La pagina del Vangelo di domenica ha a che fare con il tempo che stringe (fugit irreparabile tempus), con la fine che incalza, con le sconfitte che minacciano di decretare sprecata la vita. Oppure no! Più che il tempo dell’orologio, stringe il tempo della profondità della vita, si accorciano le opportunità di incontrare se stessi e la promessa di felicità. C’è una resistenza innata contro il male, accusato di creare una distanza tra me e la felicità. Eppure, nella forma del kairòs, cioè del tempo che Dio ha dedicato alla salvezza, alla mano tesa, abbiamo l’occasione di compiere quei passetti che si chiamano conversione! Nel fatto che il male sia impastato col bene, la soluzione del Vangelo sta nel lievito che fa gonfiare il bene, anche se zizzania e fatiche restano incastonate nella massa. È la figura del lievito che fa accelerare il bene e toglie lo scettro al male, “convertendo” l’uomo al sogno di Dio.
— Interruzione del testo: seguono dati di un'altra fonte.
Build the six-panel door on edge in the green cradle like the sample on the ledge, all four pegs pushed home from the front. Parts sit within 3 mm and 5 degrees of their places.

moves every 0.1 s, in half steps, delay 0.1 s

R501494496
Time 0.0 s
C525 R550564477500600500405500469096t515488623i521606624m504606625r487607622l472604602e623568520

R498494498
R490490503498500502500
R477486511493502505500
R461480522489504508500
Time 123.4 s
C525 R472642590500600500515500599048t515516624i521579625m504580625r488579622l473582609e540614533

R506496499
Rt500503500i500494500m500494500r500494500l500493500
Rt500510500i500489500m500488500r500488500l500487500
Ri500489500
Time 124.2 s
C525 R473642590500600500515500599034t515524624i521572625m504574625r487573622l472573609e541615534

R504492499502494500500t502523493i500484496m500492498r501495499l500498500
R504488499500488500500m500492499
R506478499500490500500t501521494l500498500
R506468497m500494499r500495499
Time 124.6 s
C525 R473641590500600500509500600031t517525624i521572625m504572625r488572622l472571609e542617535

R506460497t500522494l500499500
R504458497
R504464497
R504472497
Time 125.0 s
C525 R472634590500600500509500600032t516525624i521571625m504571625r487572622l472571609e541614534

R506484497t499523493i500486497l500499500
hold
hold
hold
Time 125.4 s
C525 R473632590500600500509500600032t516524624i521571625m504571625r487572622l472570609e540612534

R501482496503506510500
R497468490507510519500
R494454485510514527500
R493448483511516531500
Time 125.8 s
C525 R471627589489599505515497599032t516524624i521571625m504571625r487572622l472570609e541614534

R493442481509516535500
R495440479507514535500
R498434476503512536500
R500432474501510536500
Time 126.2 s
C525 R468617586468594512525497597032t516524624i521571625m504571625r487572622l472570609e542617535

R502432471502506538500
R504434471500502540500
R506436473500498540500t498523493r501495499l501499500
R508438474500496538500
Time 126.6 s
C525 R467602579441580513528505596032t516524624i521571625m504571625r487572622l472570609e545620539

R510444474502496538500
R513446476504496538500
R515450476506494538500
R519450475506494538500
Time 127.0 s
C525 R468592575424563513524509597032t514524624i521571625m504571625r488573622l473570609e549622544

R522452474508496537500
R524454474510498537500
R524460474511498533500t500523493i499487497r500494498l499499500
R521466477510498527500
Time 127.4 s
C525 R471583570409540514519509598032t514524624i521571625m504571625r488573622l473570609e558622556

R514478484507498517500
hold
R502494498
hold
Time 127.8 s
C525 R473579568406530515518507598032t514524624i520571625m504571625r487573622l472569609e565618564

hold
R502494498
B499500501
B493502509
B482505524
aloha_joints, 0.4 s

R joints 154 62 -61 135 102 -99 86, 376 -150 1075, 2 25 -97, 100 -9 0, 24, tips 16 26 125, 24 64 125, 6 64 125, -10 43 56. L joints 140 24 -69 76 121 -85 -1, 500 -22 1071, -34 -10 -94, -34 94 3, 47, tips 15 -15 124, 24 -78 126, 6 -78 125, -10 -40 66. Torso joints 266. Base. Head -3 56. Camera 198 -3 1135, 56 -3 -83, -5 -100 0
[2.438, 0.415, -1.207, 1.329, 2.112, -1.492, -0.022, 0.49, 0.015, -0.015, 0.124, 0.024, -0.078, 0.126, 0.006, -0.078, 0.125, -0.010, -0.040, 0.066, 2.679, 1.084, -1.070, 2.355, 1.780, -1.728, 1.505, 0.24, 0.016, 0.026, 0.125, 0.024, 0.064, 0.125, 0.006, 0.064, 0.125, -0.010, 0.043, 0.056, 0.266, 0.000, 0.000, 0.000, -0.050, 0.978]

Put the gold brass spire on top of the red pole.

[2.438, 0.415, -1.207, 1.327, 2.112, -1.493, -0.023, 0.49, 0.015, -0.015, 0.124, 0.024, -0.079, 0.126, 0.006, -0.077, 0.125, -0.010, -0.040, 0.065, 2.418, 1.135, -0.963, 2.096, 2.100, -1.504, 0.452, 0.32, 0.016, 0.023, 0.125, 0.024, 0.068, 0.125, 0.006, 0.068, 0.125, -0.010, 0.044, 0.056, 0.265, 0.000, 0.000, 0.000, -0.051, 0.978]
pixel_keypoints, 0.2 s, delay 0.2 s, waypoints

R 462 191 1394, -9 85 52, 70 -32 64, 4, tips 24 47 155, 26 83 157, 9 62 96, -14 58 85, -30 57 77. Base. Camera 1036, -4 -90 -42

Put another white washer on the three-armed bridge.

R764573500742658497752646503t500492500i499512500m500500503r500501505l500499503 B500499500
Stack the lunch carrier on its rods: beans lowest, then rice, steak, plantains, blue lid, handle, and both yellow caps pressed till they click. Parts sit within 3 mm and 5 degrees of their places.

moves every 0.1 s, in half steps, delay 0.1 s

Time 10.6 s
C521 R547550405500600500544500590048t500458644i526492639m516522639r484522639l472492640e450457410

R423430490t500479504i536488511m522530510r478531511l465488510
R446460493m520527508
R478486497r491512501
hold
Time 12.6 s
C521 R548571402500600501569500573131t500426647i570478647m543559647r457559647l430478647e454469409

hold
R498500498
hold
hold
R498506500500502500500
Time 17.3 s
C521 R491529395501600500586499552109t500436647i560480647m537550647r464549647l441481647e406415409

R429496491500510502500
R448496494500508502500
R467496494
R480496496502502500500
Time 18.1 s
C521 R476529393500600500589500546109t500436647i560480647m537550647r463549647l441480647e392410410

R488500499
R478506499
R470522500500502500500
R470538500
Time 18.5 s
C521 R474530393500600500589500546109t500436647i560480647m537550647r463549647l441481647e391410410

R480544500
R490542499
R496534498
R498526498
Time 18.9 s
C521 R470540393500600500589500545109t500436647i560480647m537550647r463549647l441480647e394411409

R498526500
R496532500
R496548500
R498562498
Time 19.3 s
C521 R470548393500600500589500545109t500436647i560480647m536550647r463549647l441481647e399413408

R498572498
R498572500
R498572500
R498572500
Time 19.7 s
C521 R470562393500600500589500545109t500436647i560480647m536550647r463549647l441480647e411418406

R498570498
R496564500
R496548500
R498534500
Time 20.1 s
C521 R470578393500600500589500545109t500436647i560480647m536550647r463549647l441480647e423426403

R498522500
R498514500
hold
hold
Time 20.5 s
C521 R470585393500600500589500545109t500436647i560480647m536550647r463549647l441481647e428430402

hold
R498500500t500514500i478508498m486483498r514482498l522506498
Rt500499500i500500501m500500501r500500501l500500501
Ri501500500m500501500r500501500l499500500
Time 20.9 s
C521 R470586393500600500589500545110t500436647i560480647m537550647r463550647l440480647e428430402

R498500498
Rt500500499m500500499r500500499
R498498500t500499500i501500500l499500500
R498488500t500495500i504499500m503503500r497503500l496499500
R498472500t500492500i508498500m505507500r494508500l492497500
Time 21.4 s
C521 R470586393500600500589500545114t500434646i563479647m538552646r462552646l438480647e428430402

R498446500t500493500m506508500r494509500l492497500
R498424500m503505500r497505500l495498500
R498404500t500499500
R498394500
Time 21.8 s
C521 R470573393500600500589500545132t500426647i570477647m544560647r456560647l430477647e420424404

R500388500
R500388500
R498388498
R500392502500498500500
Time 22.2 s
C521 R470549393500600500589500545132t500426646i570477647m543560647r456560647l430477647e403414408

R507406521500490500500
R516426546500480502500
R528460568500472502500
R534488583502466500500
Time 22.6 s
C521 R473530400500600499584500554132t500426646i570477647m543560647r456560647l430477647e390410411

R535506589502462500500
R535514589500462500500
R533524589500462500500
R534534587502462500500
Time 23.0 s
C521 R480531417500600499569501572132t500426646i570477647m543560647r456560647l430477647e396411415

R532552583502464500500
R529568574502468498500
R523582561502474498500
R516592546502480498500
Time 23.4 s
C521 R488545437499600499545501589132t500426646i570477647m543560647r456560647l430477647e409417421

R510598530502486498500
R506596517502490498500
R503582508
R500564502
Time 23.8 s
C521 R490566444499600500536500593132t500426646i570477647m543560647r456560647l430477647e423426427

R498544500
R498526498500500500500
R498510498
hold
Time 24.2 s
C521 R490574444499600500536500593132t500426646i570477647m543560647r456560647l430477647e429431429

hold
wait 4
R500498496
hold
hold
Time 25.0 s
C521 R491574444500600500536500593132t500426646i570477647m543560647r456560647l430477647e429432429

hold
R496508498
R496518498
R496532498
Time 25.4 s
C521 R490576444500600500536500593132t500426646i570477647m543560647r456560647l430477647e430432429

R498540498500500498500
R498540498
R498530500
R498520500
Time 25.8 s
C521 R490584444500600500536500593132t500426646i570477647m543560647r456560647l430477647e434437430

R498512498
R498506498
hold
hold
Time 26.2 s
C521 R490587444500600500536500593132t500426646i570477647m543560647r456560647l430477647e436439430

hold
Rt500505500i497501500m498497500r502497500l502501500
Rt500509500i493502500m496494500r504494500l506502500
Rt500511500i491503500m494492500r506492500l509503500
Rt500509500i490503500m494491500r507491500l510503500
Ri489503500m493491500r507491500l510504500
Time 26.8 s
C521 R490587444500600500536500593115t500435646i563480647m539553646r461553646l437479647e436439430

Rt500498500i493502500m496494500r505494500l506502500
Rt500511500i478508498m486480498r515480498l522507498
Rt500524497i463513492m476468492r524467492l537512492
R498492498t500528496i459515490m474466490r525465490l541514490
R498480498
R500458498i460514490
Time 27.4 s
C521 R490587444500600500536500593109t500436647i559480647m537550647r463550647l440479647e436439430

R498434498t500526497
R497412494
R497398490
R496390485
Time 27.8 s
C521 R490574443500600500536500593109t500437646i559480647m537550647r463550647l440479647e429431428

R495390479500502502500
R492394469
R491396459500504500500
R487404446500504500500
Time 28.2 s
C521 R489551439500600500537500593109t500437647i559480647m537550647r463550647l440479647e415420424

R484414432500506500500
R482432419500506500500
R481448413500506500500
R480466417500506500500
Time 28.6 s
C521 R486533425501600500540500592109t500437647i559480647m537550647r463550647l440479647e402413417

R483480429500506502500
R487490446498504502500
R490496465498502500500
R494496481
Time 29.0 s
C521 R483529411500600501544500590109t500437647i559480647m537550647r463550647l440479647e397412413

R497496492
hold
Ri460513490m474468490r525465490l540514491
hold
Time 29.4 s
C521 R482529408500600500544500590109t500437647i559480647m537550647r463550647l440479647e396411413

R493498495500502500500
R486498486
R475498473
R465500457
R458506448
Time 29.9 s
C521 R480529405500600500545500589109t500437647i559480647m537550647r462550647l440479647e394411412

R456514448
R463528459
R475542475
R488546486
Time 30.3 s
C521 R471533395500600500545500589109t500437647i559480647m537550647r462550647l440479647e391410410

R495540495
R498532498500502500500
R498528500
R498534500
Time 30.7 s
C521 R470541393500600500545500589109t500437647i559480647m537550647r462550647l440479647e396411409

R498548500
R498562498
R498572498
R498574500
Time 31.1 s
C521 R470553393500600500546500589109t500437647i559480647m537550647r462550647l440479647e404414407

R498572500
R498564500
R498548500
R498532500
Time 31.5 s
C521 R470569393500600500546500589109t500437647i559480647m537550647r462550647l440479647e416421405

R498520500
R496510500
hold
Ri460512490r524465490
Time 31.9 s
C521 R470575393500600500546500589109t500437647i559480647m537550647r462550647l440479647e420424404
C’è poi il tema della colpa dell’innocente che soffre. La cronaca del tempo di Gesù, come la cronaca di oggi e di domani racconta sempre di questa triste ingiustizia. Dio, dove sei, dov’eri quel giorno, a cosa pensavi nei giorni del pianto dell’uomo? E che colpa ne avevano quei poveri Galilei morti così violentemente, trucidati da Pilato o schiacciati dalla torre del Tempio? Assieme a quella torre di Siloe del Vangelo di domenica, crollano anche le torri della fede. E non c’è altra prospettiva possibile. Oppure no! Sentite come risponde Gesù ai gossipari del tempo impegnati a registrare i fatti, nascondendosi dietro uno schermo: «Credete che quei Galilei fossero più peccatori di tutti i Galilei? No, ma se non vi convertirete, perirete tutti allo stesso modo». In una frase, ripetuta due volte, ha spazzato via un paio di superficialità fastidiosissime: primo, la finiamo di andare alla ricerca delle colpe o dei meriti? Che va a braccetto con l’altra idea ancora più mediocre: menomale non è capitato a me!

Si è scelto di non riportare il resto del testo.